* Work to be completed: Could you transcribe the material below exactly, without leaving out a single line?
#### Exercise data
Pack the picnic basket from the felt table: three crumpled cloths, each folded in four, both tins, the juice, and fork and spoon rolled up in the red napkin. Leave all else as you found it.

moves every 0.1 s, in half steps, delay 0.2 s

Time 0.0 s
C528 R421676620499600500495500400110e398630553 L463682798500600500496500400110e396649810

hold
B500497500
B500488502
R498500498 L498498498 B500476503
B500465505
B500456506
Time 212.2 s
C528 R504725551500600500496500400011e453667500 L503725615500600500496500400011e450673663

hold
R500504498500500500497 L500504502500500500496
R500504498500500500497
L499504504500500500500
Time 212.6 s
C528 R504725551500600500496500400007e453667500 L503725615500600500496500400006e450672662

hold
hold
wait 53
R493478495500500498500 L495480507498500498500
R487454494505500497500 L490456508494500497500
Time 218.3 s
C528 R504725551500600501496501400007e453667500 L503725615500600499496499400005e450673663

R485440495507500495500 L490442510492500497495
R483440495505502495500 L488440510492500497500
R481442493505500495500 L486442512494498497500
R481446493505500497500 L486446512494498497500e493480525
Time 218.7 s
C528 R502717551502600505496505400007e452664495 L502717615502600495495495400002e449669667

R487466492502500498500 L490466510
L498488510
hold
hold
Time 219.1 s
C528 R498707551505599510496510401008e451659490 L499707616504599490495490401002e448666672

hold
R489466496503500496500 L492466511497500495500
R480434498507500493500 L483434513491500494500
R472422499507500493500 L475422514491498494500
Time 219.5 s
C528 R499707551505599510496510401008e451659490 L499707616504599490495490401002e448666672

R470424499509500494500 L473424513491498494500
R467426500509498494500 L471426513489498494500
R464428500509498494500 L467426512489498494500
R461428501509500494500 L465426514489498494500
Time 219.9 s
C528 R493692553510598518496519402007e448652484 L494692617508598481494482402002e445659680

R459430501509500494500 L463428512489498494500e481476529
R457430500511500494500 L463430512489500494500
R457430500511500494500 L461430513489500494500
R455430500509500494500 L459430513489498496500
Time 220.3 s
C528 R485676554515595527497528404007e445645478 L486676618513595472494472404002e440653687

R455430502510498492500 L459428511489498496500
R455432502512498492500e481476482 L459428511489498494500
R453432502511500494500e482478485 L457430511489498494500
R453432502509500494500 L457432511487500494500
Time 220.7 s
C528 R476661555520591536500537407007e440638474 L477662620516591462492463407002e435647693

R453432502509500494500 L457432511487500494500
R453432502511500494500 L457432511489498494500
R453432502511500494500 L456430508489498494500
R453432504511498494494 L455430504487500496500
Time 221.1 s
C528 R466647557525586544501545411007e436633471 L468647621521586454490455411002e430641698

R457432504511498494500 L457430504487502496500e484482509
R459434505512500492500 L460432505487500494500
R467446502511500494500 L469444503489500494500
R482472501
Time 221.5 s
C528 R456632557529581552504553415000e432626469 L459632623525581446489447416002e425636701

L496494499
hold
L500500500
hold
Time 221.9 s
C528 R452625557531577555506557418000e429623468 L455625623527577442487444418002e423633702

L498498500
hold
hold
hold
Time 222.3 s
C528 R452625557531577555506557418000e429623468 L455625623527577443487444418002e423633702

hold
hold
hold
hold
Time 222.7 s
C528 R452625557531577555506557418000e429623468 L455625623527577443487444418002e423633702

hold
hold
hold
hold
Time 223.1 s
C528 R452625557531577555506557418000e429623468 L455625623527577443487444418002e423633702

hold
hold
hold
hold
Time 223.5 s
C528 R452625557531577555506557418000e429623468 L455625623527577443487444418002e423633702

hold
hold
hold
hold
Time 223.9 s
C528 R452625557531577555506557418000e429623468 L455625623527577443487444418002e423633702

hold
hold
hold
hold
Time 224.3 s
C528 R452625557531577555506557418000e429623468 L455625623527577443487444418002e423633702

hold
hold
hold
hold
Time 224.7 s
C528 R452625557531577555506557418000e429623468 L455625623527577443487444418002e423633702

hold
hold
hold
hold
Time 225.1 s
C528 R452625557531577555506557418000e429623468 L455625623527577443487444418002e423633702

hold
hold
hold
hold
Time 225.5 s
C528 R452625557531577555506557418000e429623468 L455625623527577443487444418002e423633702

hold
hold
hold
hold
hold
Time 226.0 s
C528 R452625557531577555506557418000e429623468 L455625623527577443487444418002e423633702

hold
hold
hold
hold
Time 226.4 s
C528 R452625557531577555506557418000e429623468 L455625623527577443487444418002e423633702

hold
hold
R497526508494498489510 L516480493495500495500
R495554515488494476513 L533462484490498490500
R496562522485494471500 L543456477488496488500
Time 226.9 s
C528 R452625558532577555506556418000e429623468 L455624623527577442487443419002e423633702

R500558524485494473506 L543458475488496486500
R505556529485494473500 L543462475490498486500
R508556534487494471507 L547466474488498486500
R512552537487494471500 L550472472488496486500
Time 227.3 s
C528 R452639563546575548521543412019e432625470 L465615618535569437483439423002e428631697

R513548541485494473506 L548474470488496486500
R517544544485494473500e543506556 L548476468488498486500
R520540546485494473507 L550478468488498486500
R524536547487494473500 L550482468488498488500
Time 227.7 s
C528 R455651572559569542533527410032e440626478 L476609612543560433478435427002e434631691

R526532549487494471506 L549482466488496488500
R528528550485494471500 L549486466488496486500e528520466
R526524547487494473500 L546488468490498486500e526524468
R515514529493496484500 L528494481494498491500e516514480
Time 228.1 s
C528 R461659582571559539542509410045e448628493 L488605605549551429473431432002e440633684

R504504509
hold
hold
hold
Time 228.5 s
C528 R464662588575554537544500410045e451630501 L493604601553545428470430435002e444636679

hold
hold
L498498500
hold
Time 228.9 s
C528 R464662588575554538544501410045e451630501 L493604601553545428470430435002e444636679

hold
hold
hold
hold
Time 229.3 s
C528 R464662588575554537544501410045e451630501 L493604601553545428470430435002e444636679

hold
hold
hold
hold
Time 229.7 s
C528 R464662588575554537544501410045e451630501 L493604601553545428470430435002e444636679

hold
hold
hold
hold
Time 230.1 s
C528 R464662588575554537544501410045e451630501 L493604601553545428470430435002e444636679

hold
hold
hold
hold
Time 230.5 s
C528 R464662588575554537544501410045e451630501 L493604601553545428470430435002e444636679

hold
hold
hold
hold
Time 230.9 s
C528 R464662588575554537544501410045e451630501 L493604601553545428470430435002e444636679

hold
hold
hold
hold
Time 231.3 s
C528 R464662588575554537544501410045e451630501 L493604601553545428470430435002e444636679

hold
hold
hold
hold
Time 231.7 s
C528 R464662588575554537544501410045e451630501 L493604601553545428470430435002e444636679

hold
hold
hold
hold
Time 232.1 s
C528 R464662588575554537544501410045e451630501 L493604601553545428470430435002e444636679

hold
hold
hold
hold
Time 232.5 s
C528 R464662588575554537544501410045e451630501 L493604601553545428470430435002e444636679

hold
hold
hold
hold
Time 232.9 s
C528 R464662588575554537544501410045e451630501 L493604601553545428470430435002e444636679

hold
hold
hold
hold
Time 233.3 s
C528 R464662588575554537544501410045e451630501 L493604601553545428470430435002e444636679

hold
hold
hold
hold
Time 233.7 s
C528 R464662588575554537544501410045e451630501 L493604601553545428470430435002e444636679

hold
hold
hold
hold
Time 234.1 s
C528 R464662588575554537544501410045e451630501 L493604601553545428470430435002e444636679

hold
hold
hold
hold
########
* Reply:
Pack the picnic basket from the felt table: three crumpled cloths, each folded in four, both tins, the juice, and fork and spoon rolled up in the red napkin. Leave all else as you found it.

moves every 0.1 s, in half steps, delay 0.2 s

Time 0.0 s
C528 R421676620499600500495500400110e398630553 L463682798500600500496500400110e396649810

hold
B500497500
B500488502
R498500498 L498498498 B500476503
B500465505
B500456506
Time 212.2 s
C528 R504725551500600500496500400011e453667500 L503725615500600500496500400011e450673663

hold
R500504498500500500497 L500504502500500500496
R500504498500500500497
L499504504500500500500
Time 212.6 s
C528 R504725551500600500496500400007e453667500 L503725615500600500496500400006e450672662

hold
hold
wait 53
R493478495500500498500 L495480507498500498500
R487454494505500497500 L490456508494500497500
Time 218.3 s
C528 R504725551500600501496501400007e453667500 L503725615500600499496499400005e450673663

R485440495507500495500 L490442510492500497495
R483440495505502495500 L488440510492500497500
R481442493505500495500 L486442512494498497500
R481446493505500497500 L486446512494498497500e493480525
Time 218.7 s
C528 R502717551502600505496505400007e452664495 L502717615502600495495495400002e449669667

R487466492502500498500 L490466510
L498488510
hold
hold
Time 219.1 s
C528 R498707551505599510496510401008e451659490 L499707616504599490495490401002e448666672

hold
R489466496503500496500 L492466511497500495500
R480434498507500493500 L483434513491500494500
R472422499507500493500 L475422514491498494500
Time 219.5 s
C528 R499707551505599510496510401008e451659490 L499707616504599490495490401002e448666672

R470424499509500494500 L473424513491498494500
R467426500509498494500 L471426513489498494500
R464428500509498494500 L467426512489498494500
R461428501509500494500 L465426514489498494500
Time 219.9 s
C528 R493692553510598518496519402007e448652484 L494692617508598481494482402002e445659680

R459430501509500494500 L463428512489498494500e481476529
R457430500511500494500 L463430512489500494500
R457430500511500494500 L461430513489500494500
R455430500509500494500 L459430513489498496500
Time 220.3 s
C528 R485676554515595527497528404007e445645478 L486676618513595472494472404002e440653687

R455430502510498492500 L459428511489498496500
R455432502512498492500e481476482 L459428511489498494500
R453432502511500494500e482478485 L457430511489498494500
R453432502509500494500 L457432511487500494500
Time 220.7 s
C528 R476661555520591536500537407007e440638474 L477662620516591462492463407002e435647693

R453432502509500494500 L457432511487500494500
R453432502511500494500 L457432511489498494500
R453432502511500494500 L456430508489498494500
R453432504511498494494 L455430504487500496500
Time 221.1 s
C528 R466647557525586544501545411007e436633471 L468647621521586454490455411002e430641698

R457432504511498494500 L457430504487502496500e484482509
R459434505512500492500 L460432505487500494500
R467446502511500494500 L469444503489500494500
R482472501
Time 221.5 s
C528 R456632557529581552504553415000e432626469 L459632623525581446489447416002e425636701

L496494499
hold
L500500500
hold
Time 221.9 s
C528 R452625557531577555506557418000e429623468 L455625623527577442487444418002e423633702

L498498500
hold
hold
hold
Time 222.3 s
C528 R452625557531577555506557418000e429623468 L455625623527577443487444418002e423633702

hold
hold
hold
hold
Time 222.7 s
C528 R452625557531577555506557418000e429623468 L455625623527577443487444418002e423633702

hold
hold
hold
hold
Time 223.1 s
C528 R452625557531577555506557418000e429623468 L455625623527577443487444418002e423633702

hold
hold
hold
hold
Time 223.5 s
C528 R452625557531577555506557418000e429623468 L455625623527577443487444418002e423633702

hold
hold
hold
hold
Time 223.9 s
C528 R452625557531577555506557418000e429623468 L455625623527577443487444418002e423633702

hold
hold
hold
hold
Time 224.3 s
C528 R452625557531577555506557418000e429623468 L455625623527577443487444418002e423633702

hold
hold
hold
hold
Time 224.7 s
C528 R452625557531577555506557418000e429623468 L455625623527577443487444418002e423633702

hold
hold
hold
hold
Time 225.1 s
C528 R452625557531577555506557418000e429623468 L455625623527577443487444418002e423633702

hold
hold
hold
hold
Time 225.5 s
C528 R452625557531577555506557418000e429623468 L455625623527577443487444418002e423633702

hold
hold
hold
hold
hold
Time 226.0 s
C528 R452625557531577555506557418000e429623468 L455625623527577443487444418002e423633702

hold
hold
hold
hold
Time 226.4 s
C528 R452625557531577555506557418000e429623468 L455625623527577443487444418002e423633702

hold
hold
R497526508494498489510 L516480493495500495500
R495554515488494476513 L533462484490498490500
R496562522485494471500 L543456477488496488500
Time 226.9 s
C528 R452625558532577555506556418000e429623468 L455624623527577442487443419002e423633702

R500558524485494473506 L543458475488496486500
R505556529485494473500 L543462475490498486500
R508556534487494471507 L547466474488498486500
R512552537487494471500 L550472472488496486500
Time 227.3 s
C528 R452639563546575548521543412019e432625470 L465615618535569437483439423002e428631697

R513548541485494473506 L548474470488496486500
R517544544485494473500e543506556 L548476468488498486500
R520540546485494473507 L550478468488498486500
R524536547487494473500 L550482468488498488500
Time 227.7 s
C528 R455651572559569542533527410032e440626478 L476609612543560433478435427002e434631691

R526532549487494471506 L549482466488496488500
R528528550485494471500 L549486466488496486500e528520466
R526524547487494473500 L546488468490498486500e526524468
R515514529493496484500 L528494481494498491500e516514480
Time 228.1 s
C528 R461659582571559539542509410045e448628493 L488605605549551429473431432002e440633684

R504504509
hold
hold
hold
Time 228.5 s
C528 R464662588575554537544500410045e451630501 L493604601553545428470430435002e444636679

hold
hold
L498498500
hold
Time 228.9 s
C528 R464662588575554538544501410045e451630501 L493604601553545428470430435002e444636679

hold
hold
hold
hold
Time 229.3 s
C528 R464662588575554537544501410045e451630501 L493604601553545428470430435002e444636679

hold
hold
hold
hold
Time 229.7 s
C528 R464662588575554537544501410045e451630501 L493604601553545428470430435002e444636679

hold
hold
hold
hold
Time 230.1 s
C528 R464662588575554537544501410045e451630501 L493604601553545428470430435002e444636679

hold
hold
hold
hold
Time 230.5 s
C528 R464662588575554537544501410045e451630501 L493604601553545428470430435002e444636679

hold
hold
hold
hold
Time 230.9 s
C528 R464662588575554537544501410045e451630501 L493604601553545428470430435002e444636679

hold
hold
hold
hold
Time 231.3 s
C528 R464662588575554537544501410045e451630501 L493604601553545428470430435002e444636679

hold
hold
hold
hold
Time 231.7 s
C528 R464662588575554537544501410045e451630501 L493604601553545428470430435002e444636679

hold
hold
hold
hold
Time 232.1 s
C528 R464662588575554537544501410045e451630501 L493604601553545428470430435002e444636679

hold
hold
hold
hold
Time 232.5 s
C528 R464662588575554537544501410045e451630501 L493604601553545428470430435002e444636679

hold
hold
hold
hold
Time 232.9 s
C528 R464662588575554537544501410045e451630501 L493604601553545428470430435002e444636679

hold
hold
hold
hold
Time 233.3 s
C528 R464662588575554537544501410045e451630501 L493604601553545428470430435002e444636679

hold
hold
hold
hold
Time 233.7 s
C528 R464662588575554537544501410045e451630501 L493604601553545428470430435002e444636679

hold
hold
hold
hold
Time 234.1 s
C528 R464662588575554537544501410045e451630501 L493604601553545428470430435002e444636679

hold
hold
hold
hold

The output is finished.